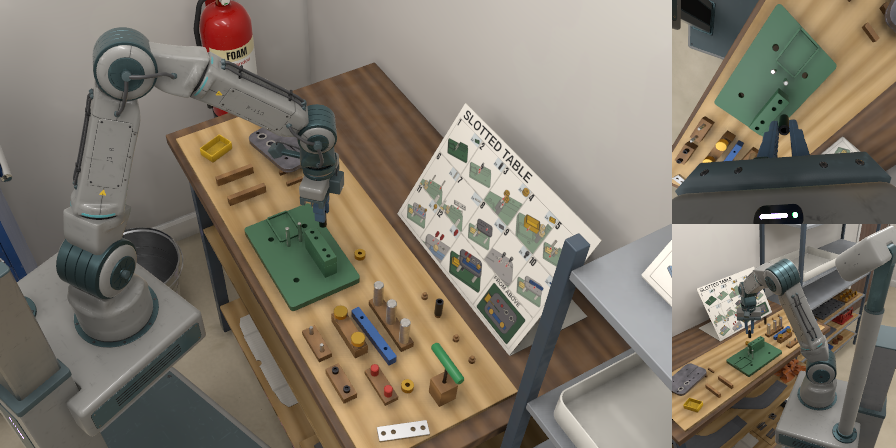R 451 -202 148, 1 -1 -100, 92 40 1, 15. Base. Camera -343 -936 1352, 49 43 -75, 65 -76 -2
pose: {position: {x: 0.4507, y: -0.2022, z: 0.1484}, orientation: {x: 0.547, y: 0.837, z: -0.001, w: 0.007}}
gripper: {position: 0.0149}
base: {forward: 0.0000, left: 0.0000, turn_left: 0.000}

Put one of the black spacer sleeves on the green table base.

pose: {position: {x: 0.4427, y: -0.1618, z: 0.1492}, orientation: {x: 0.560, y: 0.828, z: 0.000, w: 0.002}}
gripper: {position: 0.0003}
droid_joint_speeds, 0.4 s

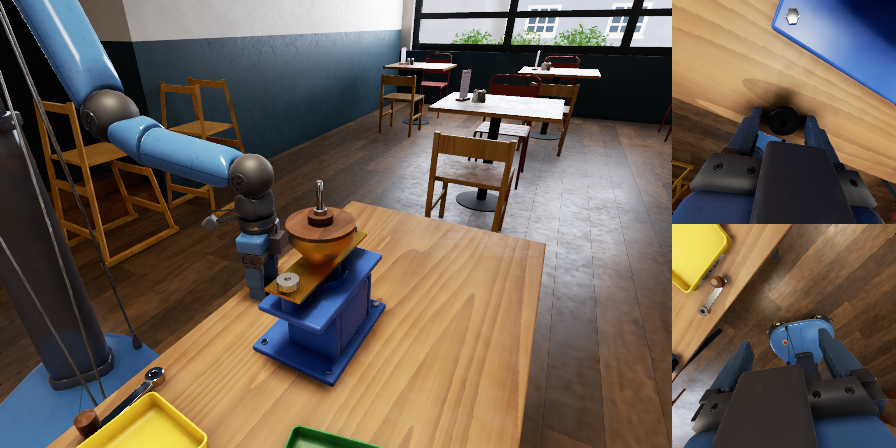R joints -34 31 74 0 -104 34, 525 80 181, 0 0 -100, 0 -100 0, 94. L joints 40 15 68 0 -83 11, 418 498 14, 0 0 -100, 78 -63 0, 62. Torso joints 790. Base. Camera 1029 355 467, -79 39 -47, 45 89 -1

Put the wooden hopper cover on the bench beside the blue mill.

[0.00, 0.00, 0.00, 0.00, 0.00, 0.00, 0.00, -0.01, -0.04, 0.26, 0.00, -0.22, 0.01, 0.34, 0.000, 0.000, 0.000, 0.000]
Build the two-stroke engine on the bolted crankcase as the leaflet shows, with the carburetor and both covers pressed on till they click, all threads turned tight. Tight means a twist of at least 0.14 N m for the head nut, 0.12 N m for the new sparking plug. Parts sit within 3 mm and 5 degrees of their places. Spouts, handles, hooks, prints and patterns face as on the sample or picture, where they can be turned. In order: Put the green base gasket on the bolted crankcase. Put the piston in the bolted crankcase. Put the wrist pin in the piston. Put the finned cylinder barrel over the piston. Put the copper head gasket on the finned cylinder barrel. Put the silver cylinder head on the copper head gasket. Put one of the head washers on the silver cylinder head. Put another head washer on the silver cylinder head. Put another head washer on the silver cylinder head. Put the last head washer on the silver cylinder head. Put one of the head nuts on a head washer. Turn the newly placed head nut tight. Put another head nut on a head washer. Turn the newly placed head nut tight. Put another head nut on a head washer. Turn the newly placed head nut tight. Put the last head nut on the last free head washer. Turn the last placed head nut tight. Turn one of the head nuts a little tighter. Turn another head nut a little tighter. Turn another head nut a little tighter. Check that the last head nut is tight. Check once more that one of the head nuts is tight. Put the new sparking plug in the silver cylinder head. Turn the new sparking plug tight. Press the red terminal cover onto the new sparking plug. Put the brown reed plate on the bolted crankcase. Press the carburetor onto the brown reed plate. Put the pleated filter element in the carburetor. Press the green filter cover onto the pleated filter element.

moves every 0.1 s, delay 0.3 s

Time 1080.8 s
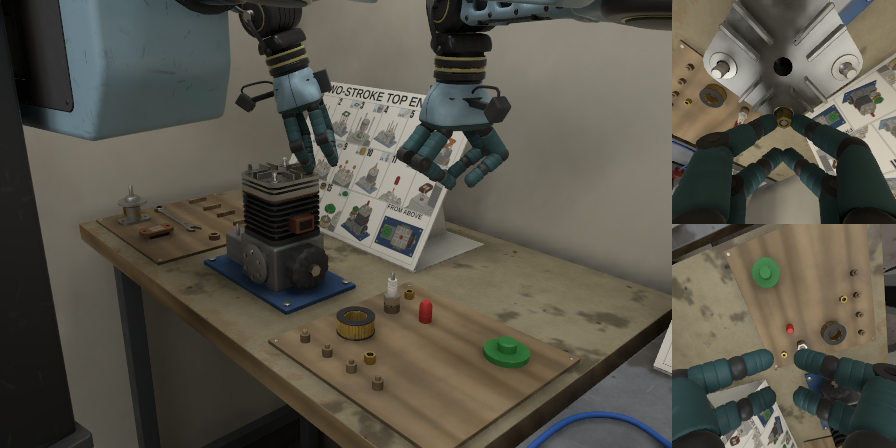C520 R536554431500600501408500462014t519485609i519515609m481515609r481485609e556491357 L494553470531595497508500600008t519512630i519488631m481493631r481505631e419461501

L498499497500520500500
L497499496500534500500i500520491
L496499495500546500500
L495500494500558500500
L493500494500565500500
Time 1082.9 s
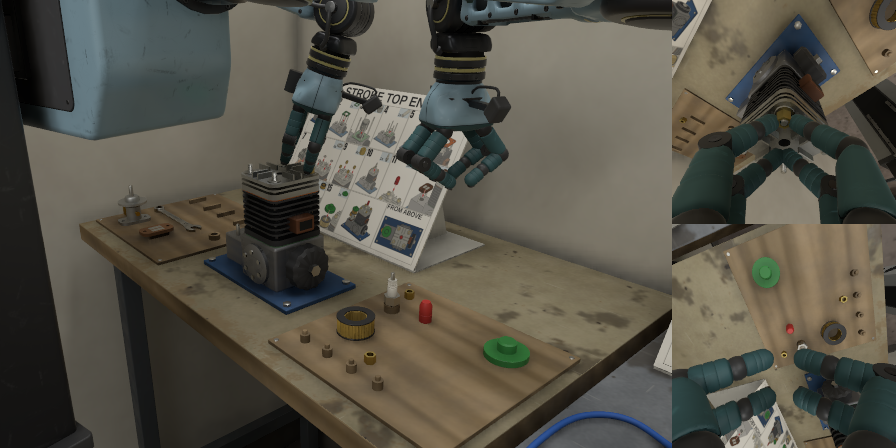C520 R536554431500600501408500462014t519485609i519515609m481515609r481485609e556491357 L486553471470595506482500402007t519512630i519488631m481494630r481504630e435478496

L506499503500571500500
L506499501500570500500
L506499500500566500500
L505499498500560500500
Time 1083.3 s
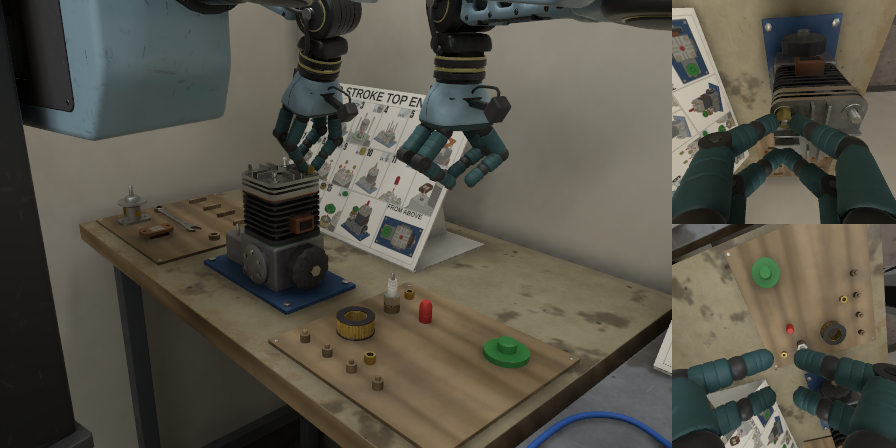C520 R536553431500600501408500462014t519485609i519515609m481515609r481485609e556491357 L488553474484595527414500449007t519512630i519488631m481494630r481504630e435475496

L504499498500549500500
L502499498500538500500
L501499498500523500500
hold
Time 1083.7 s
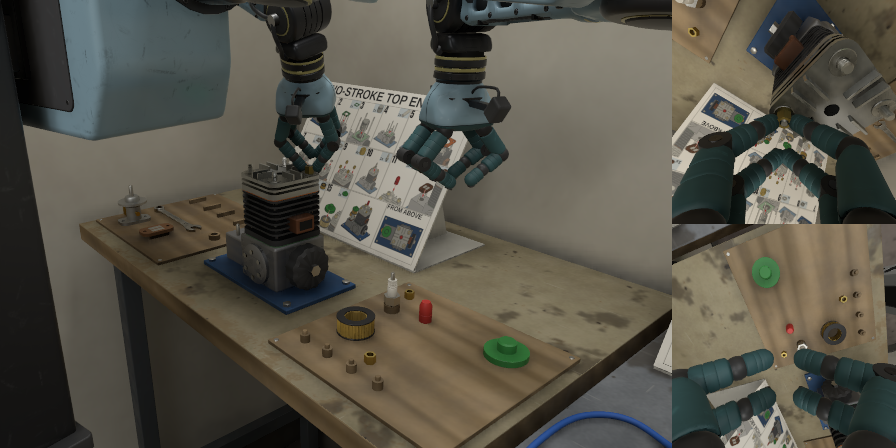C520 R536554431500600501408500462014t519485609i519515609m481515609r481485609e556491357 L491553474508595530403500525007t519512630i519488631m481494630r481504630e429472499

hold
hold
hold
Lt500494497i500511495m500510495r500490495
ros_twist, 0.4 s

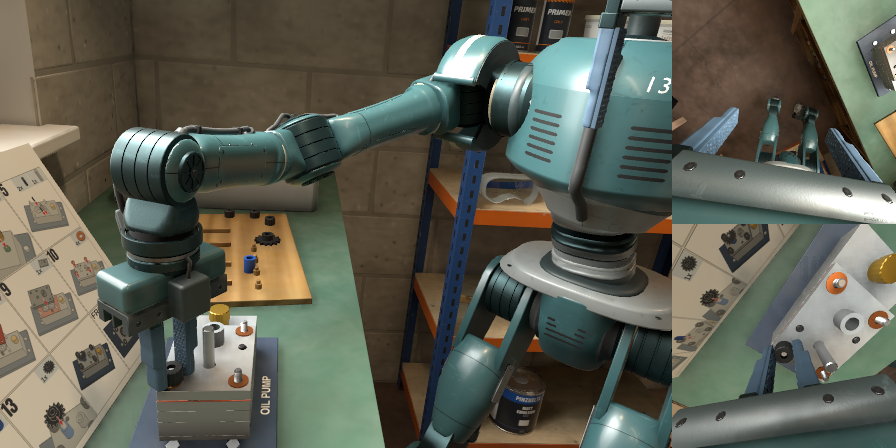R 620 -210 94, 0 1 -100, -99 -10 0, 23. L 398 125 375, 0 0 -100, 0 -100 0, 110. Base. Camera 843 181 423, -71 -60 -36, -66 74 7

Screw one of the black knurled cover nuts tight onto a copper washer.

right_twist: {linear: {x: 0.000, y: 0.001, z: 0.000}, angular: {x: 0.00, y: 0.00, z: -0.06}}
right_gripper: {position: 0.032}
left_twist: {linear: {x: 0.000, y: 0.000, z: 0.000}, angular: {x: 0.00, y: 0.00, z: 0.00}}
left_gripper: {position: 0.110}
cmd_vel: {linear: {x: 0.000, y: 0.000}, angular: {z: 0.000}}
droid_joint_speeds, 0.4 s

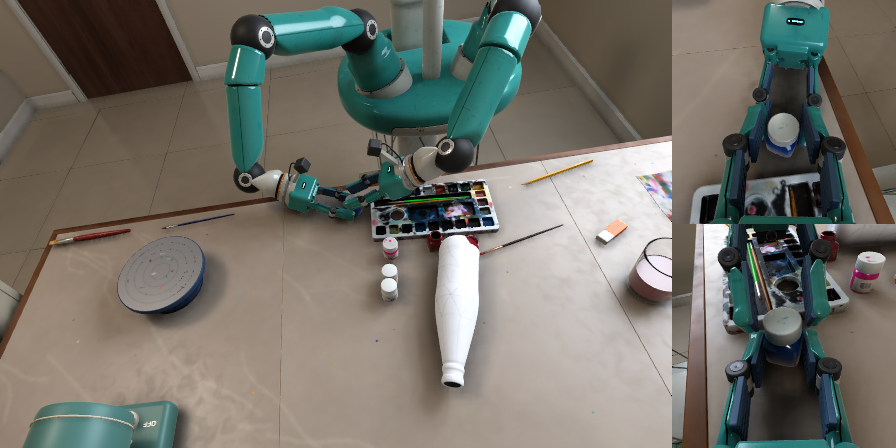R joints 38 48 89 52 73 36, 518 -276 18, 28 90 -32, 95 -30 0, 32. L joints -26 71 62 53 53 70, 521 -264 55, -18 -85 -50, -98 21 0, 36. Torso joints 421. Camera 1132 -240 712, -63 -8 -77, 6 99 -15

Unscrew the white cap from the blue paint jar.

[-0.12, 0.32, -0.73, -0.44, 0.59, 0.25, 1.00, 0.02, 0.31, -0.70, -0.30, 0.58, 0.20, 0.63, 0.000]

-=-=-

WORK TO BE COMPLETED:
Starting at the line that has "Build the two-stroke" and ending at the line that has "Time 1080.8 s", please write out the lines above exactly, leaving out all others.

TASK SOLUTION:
Build the two-stroke engine on the bolted crankcase as the leaflet shows, with the carburetor and both covers pressed on till they click, all threads turned tight. Tight means a twist of at least 0.14 N m for the head nut, 0.12 N m for the new sparking plug. Parts sit within 3 mm and 5 degrees of their places. Spouts, handles, hooks, prints and patterns face as on the sample or picture, where they can be turned. In order: Put the green base gasket on the bolted crankcase. Put the piston in the bolted crankcase. Put the wrist pin in the piston. Put the finned cylinder barrel over the piston. Put the copper head gasket on the finned cylinder barrel. Put the silver cylinder head on the copper head gasket. Put one of the head washers on the silver cylinder head. Put another head washer on the silver cylinder head. Put another head washer on the silver cylinder head. Put the last head washer on the silver cylinder head. Put one of the head nuts on a head washer. Turn the newly placed head nut tight. Put another head nut on a head washer. Turn the newly placed head nut tight. Put another head nut on a head washer. Turn the newly placed head nut tight. Put the last head nut on the last free head washer. Turn the last placed head nut tight. Turn one of the head nuts a little tighter. Turn another head nut a little tighter. Turn another head nut a little tighter. Check that the last head nut is tight. Check once more that one of the head nuts is tight. Put the new sparking plug in the silver cylinder head. Turn the new sparking plug tight. Press the red terminal cover onto the new sparking plug. Put the brown reed plate on the bolted crankcase. Press the carburetor onto the brown reed plate. Put the pleated filter element in the carburetor. Press the green filter cover onto the pleated filter element.

moves every 0.1 s, delay 0.3 s

Time 1080.8 s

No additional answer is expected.